Going independent is the solution. But it's also a big move that requires planning. Here's how to do it right.
Phase 1: Prepare (Months 1-3)
- Read your contract: Understand your non-compete terms, notice requirements, and book ownership clauses
- Consult an attorney: $500 spent on a contract review can save you $50,000 in legal trouble
- Get your own P&C license: If you only have a license through your captive employer, get your own individual license
- Research aggregators: Find the right aggregator for your market and needs
- Build savings: Have 3-6 months of living expenses saved before transitioning
Phase 2: Build While You're Still Captive (Months 3-6)
Check your contract first — some captive agreements restrict outside insurance activities. If permitted:
- Join an aggregator and start writing independent business on nights/weekends
- Focus on lines your captive doesn't offer (commercial if you're personal lines captive)
- Build relationships with referral sources who will follow you
- Set up your business entity (LLC/S-Corp), bank account, and basic operations
Phase 3: Make the Transition
- Give proper notice: Follow your contract's notice requirements exactly
- Don't take anything: No client lists, no files, no data. Leave cleanly.
- Activate your aggregator access: Your carrier appointments should be ready to go
- Set up your technology: Comparative rating, agency management system, phone, email
- Announce your move: Update LinkedIn, social media, Google Business Profile
The Non-Compete Reality
Most captive non-competes restrict you from:
- Soliciting your former clients for 1-2 years
- Operating within a geographic radius (often 25-50 miles)

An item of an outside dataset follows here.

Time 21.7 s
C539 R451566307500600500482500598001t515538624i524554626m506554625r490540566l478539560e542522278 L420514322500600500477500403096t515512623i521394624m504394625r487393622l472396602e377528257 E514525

- Working for a competing carrier (but aggregators are NOT carriers)
What you CAN usually do:
- Write brand-new business from referrals, marketing, and networking
- Serve clients who come to you organically (they found you, you didn't solicit)
- Work in lines of business not covered by the non-compete
- Market yourself generally (just don't target former clients)
Your First 90 Days Independent
- Week 1-2: Announce your independence. Tell everyone you know.
- Week 2-4: Write business from your personal network — friends, family, neighbors
- Month 2: Join networking groups, chambers of commerce, BNI chapters
- Month 3: Referral partnerships starting to produce. Renewals from month 1 coming in.
Income Timeline After Leaving Captive
- Month 1-3: Lower than captive (building phase) — this is why you saved 3-6 months
- Month 4-6: Momentum building. Referrals starting. Cross-selling existing clients.
- Month 6-12: Approaching captive income levels. Renewals starting to stack.
- Month 12-18: Exceeding captive income. The compounding model kicks in.
- Month 24+: Significantly exceeding captive income. And you own every dollar of your book.
Bottom line: Leaving captive feels scary. Staying captive IS scary — you're building someone else's asset, limited to one carrier, and capped on income. Plan the transition, build a bridge, and make the jump. Your future self will thank you.